The notion that a magical genetic black box for language was inserted into brains otherwise essentially like our own has become the mainstream view, but it was originally an afterthought on the part of Chomskyan grammarians who were primarily interested in analyzing the formal structures of language as we know it. Chomsky acknowledges the tenuousness of the evidence for speculating about the origin of language. "You can," he says in lectures, "tell any story you like." Actually, he shows special dislike for some stories, including the proposal (by, for example, Stephen Pinker and Paul Bloom) that language originated by natural selection on initial genetic variation. Elsewhere, I have argued that Pinker and Bloom's genes-first adaptationist account is weak because it does not offer a plausible "environment of evolutionary adaptiveness" for language, that is, an environment in which the first lone genetically grammatical person would have enjoyed reproductive advantage.

The most obvious environment in which genetic endowments useful for language would have been favored is a community of people whose members had already invented rudimentary language by drawing on their pre-existing cognitive abilities, the crucial one being, in my view, "parable" - the conceptual projection of small stories. Rudimentary grammatical categories (like "verb") arose by projection from basic elements of stories (like "action").

Pinker and Bloom cannot propose that language is a cognitive invention that underwent genetic assimilation (they do see a place for genetic assimilation once normal hearers began striving to comprehend the dazzling linguistic productions of genetically blessed speakers) because they think genetic specialization for language must have begun the process ("There must have been a series of steps leading from no language at all to language as we now find it, each step small enough to have been produced by a random mutation or recombination"). Against the Vermeer-from-a-magic-hat grammarians and against the genes-first adaptationists, Deacon argues that language was a cognitive and cultural invention that underwent genetic assimilation. He adduces a wealth of anthropological, paleontological, and neurobiological evidence. Language, he argues, was "acquired with the aid of flexible ape-learning abilities." It was grafted onto an apelike brain. It is not walled off from other cognitive functions such as interpreting and reasoning. Grammatical form is not independent of conceptual meaning. There is no linguistic black box and there was no insertion.

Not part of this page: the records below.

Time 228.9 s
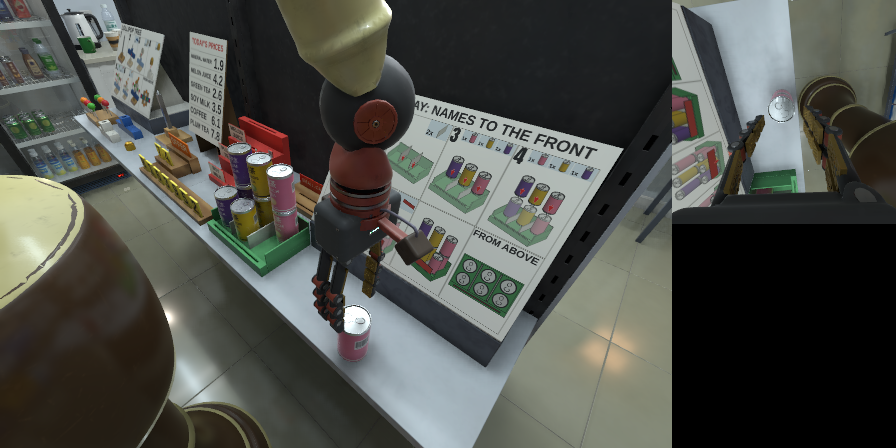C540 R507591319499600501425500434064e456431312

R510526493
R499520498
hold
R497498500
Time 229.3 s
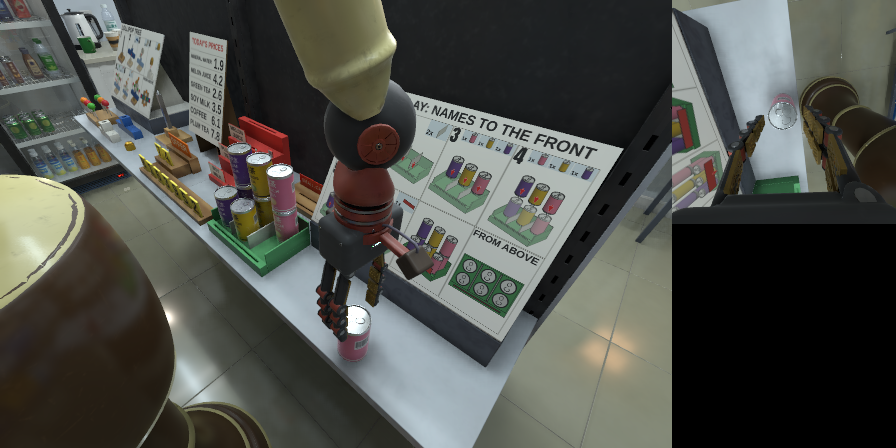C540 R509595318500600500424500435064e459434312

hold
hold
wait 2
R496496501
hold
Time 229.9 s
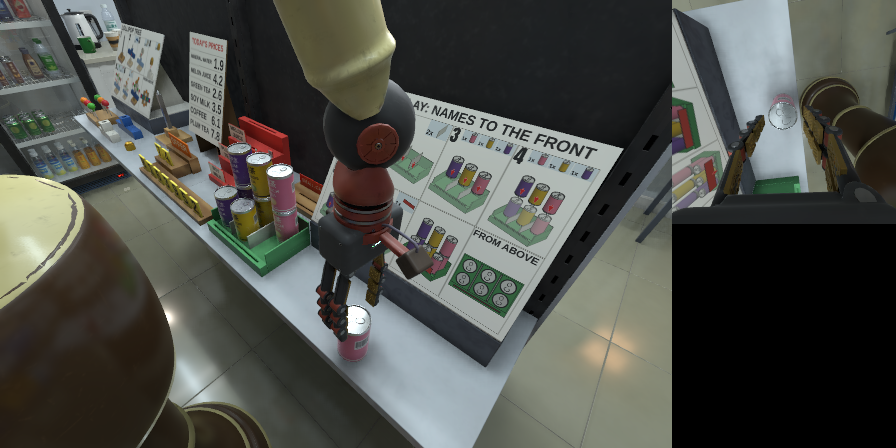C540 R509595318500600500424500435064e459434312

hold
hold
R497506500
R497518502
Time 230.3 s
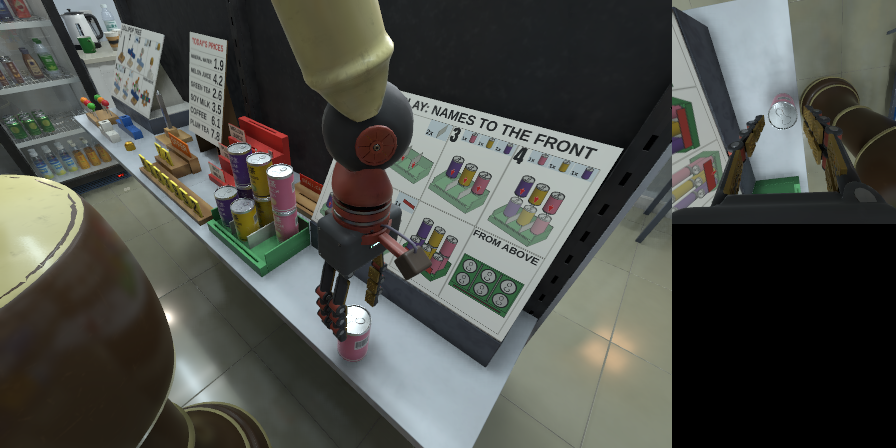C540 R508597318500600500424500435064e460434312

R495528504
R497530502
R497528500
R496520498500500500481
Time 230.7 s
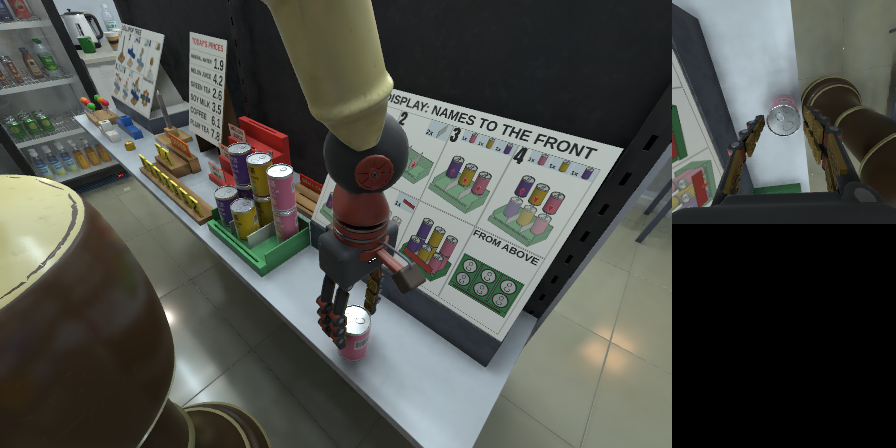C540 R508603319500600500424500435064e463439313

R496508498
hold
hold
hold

Genetic assimilation (known as "Baldwinian evolution") could not, Deacon argues, put patterns of universal grammar into brains. To be subject to natural selection, basic grammatical operations would have to be realized invariantly in neural circuitry across the entire human population, but they are not. "Those aspects of language that many linguists would rank most likely to be part of a Universal Grammar are precisely those that are ineligible to participate in Baldwinian evolution! If there are innate rules of grammar in the minds of human infants, then they could not have gotten there by genetic assimilation, only by miraculous accident." Instead, genetic assimilation built new wetware, largely in the area of prefrontal cortex, that assisted attention, memory, and association, consequently easing the burden of language. These neurobiological changes were "a direct consequence of the use of words. . . . [T]he major structural and functional innovations that make human brains capable of unprecedented mental feats evolved in response to the use of something as abstract and virtual as the power of words." "An idea," says Deacon, "changed the brain."

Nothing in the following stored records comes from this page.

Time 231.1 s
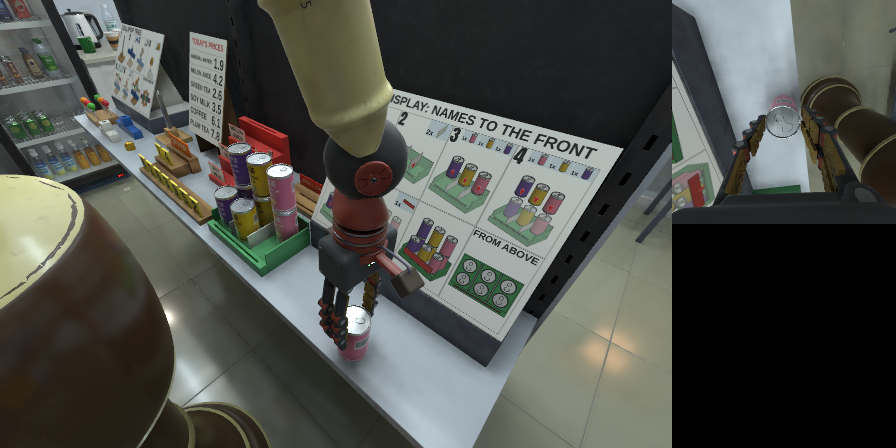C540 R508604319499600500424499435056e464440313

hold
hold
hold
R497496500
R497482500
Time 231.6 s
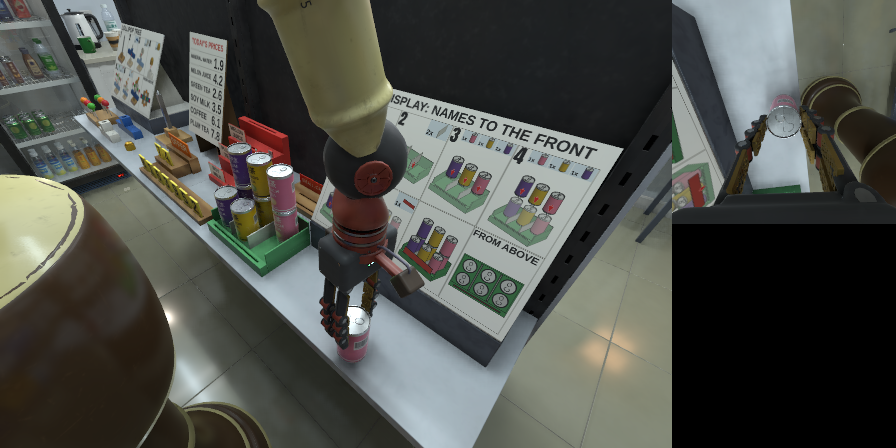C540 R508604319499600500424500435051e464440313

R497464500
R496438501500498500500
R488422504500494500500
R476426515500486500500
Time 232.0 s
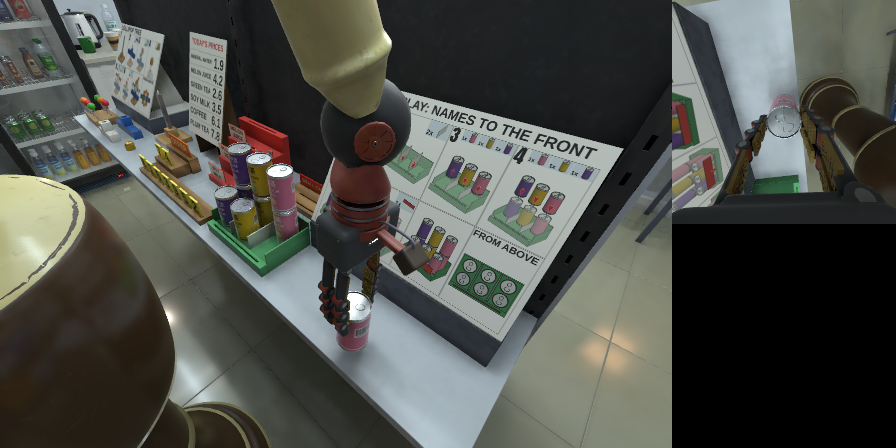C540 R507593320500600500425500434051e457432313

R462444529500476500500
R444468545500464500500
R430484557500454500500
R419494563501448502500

The Symbolic Species is a dose of vitamin C for a field with a chronic head cold. Theoretical linguistics, as a scientific enterprise, is locked into an unfortunate pattern in which theory and evidence define each other so thoroughly that opposing camps feel comfortable dismissing rather than confronting one another. Two linguists of the greatest eminence and learning can disagree about fundamental questions (does syntax depend on meaning?) without submitting to a generally respected method for deciding which, if either, of them is right. The best hope for springing linguistics from this disciplinary bind lies in bringing to bear other human sciences like anthropology, cognitive science, and neuroscience. Deacon leads the way.